Kanıöz: Canımız çok yandı hala yanıyor…
Yaşananlara evlatları ile birebir şahit olduğunu anlatan gözü yaşlı eş Zafer Kanıöz, hastanede yaşanan pıhtı olaylarında olması gereken bir parçanın olmadığına bile şahit olduklarını anlattı. Eşinin emeklilik hayalleri olduğunu ancak göz göre göre ölüme terk edildiğini iddia eden Kanıöz, “Bir kulak ameliyatından eşimi toprağa verdik çok canımız yanıyor. Eşimin sağlık sorunlarını biliyorlardı, bilgileri aldılar benim eşimi neden öldürdüler neden ölmesine izin verdiler? Bunları anlatırken bir beklentim yok ama vatandaş hastaneye giderken yaşadıklarımızı okusun ibret alsın” ifadelerini kullandı. 26 Nisan gece yarısı eşinin yoğun bakıma kaldırıldığını ve eve gittiklerini söyleyen Kanıöz, hastane ile evlerinin arasında 5 dakika mesafe olduğunu söyledi.

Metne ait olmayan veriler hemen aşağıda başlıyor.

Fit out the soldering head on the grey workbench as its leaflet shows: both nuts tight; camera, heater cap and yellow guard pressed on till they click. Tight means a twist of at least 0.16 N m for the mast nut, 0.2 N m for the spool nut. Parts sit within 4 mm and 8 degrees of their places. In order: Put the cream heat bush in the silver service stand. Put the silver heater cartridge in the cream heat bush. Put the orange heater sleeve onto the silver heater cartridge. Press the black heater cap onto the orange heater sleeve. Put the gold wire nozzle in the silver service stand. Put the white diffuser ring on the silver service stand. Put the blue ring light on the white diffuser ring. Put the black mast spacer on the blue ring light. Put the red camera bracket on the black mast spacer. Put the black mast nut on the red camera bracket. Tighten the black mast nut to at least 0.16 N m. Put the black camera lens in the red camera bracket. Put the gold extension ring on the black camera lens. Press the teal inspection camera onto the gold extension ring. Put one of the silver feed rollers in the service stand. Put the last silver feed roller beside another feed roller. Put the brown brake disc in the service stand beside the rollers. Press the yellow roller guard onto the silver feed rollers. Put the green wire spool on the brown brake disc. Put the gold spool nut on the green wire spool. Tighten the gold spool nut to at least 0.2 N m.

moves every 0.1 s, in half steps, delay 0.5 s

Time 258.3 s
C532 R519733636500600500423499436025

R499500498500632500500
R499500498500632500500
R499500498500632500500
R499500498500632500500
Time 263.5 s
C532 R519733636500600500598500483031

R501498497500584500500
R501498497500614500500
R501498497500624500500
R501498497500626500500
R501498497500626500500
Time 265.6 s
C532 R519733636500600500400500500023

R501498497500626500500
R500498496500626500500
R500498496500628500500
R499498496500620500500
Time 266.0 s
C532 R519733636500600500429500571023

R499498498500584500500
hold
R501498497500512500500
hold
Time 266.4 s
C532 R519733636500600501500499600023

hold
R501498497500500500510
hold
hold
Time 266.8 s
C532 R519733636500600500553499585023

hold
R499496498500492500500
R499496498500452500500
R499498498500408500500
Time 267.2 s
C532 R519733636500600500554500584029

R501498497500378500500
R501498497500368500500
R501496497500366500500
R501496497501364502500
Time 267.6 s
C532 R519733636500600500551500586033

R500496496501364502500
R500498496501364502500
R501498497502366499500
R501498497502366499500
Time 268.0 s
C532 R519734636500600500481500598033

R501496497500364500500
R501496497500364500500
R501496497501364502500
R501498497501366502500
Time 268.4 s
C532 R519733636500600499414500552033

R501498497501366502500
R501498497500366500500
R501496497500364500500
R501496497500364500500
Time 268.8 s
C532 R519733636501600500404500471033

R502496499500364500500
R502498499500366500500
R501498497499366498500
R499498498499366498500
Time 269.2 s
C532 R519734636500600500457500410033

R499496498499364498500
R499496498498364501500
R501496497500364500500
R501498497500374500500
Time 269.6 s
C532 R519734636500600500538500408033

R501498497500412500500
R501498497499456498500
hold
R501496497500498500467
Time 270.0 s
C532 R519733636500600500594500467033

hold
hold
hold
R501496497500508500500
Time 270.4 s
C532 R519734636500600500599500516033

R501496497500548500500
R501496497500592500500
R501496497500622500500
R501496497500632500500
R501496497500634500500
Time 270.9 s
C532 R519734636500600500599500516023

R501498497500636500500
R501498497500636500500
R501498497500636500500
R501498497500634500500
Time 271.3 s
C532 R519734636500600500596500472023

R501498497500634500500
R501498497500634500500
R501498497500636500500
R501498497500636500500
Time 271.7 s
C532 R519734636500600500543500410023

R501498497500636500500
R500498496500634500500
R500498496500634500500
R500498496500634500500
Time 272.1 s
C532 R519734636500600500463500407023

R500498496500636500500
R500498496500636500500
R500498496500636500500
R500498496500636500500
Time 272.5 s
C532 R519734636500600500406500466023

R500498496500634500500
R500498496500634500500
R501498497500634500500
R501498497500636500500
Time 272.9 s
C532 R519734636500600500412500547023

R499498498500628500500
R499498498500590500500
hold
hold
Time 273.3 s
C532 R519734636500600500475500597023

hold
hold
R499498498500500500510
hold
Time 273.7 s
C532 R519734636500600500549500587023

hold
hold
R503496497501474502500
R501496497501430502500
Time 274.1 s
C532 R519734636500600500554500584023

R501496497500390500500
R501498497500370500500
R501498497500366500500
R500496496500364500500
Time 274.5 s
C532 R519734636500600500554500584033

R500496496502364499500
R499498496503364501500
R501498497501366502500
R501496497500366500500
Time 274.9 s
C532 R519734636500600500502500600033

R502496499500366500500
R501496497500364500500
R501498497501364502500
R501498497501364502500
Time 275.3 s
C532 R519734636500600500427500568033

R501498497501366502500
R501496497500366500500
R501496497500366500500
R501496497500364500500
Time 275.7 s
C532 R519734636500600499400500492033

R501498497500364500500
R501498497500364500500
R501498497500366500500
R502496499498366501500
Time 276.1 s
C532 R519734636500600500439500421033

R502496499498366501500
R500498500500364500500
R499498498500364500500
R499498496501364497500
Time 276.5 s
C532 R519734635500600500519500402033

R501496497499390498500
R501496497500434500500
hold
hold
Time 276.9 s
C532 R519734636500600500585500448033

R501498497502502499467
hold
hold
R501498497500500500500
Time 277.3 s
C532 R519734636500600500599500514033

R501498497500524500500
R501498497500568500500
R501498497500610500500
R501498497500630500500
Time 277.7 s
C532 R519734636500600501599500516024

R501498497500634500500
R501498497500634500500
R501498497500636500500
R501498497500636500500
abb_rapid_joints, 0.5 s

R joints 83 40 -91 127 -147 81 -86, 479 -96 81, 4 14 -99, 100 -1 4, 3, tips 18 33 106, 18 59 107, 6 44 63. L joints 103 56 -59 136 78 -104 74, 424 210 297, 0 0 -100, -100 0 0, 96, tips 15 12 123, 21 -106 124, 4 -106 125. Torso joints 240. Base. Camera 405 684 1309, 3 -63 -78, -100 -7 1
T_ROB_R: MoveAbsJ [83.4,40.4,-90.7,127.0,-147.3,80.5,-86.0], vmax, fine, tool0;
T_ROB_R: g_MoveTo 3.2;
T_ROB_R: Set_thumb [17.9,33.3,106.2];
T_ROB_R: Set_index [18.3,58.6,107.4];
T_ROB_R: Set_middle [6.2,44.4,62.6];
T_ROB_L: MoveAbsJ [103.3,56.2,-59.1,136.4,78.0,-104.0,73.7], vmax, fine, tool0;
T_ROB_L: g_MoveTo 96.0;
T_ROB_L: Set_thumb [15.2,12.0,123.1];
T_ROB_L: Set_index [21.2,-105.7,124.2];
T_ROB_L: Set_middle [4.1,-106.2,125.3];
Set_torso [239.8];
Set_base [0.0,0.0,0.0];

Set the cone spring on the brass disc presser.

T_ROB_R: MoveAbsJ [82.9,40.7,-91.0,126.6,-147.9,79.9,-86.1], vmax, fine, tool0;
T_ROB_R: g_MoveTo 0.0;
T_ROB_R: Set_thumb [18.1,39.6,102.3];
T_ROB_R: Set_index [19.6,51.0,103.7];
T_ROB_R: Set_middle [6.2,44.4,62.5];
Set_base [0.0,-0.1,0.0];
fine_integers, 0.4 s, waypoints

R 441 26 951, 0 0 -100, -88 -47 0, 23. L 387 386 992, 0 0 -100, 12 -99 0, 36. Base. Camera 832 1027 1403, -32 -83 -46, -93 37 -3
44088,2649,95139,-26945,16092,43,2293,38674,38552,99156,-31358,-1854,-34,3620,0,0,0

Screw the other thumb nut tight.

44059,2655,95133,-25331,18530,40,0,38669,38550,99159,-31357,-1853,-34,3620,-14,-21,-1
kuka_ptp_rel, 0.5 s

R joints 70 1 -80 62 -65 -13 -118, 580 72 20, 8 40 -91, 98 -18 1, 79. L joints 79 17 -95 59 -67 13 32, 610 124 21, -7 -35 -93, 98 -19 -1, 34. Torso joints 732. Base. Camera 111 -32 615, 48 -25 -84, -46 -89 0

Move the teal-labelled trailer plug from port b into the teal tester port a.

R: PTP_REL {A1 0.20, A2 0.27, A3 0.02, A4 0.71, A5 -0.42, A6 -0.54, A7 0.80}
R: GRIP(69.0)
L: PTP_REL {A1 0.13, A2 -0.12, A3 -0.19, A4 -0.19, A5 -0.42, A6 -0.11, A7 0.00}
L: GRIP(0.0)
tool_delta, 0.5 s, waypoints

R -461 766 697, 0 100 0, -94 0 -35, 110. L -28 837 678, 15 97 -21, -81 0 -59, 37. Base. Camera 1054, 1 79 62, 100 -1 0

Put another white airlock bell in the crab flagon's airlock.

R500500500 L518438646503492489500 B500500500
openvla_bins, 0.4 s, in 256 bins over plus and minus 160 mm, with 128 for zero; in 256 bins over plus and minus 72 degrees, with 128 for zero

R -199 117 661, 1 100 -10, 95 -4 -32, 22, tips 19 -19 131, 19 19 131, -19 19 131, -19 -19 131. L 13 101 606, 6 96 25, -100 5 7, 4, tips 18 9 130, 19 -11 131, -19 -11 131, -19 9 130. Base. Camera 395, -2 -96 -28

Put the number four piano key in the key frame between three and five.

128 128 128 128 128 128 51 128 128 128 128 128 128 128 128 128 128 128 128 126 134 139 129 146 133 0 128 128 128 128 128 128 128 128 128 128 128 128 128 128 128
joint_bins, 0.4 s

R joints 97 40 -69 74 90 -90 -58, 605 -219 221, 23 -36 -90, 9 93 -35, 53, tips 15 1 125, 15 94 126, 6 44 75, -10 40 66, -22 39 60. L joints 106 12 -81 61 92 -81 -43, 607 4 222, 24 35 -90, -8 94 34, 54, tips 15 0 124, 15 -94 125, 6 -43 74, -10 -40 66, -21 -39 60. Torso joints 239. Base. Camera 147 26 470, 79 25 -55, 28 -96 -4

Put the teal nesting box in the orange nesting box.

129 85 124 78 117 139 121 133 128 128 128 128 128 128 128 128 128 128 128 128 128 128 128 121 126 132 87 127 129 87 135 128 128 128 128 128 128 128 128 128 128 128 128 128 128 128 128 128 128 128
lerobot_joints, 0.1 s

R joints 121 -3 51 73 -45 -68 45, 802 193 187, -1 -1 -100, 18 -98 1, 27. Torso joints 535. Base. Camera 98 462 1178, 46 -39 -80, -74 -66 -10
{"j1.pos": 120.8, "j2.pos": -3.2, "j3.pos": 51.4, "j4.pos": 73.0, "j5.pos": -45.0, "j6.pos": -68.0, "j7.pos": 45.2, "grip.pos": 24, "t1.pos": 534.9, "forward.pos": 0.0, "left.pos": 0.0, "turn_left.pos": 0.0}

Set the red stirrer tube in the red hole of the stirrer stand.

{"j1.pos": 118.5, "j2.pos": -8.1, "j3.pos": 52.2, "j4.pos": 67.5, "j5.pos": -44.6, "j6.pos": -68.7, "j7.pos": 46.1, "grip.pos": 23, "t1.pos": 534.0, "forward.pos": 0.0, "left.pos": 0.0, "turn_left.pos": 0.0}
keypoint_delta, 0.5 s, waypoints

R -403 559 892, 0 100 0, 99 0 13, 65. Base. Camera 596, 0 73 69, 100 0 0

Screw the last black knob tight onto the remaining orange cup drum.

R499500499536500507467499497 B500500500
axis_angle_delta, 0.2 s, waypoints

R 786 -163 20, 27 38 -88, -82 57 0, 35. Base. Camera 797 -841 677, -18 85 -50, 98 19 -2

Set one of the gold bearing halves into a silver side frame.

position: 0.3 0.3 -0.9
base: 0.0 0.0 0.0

“Eşinizi entübe ettik gelin”
İyi bir haber almak için evde beklediklerini ancak sabah saat 05.30’da telefonla uyandıklarını anlatan Kanıöz, “Eşinizi entübe ediyoruz gelin” cümlesi ile hemen hastaneye koştuklarını beş dakika içinde çocuklarımın annesinin kalbinin durduğu cevabını aldıklarını kaydetti. Eşinin ciğerlerine emboli attığını bunu tomografi çekilirken kendilerinin de çocuklarının da eşinin de duyduğunu ifade eden Zafer Kanıöz, “Eşim bu konuşmaları duydu ölecek miyim diye bana sordu? Ve eşim öldü. Kime neyi anlatacağız bende eşim de bu devlete vergimizi ödedik, ne bir ilaç ne bir hizmet almadık. Benin hakkım haram olsun bu devlete çocuklarımı annesiz bıraktılar, bizi yaktılar başkaları yanmasın” diyerek dert yandı.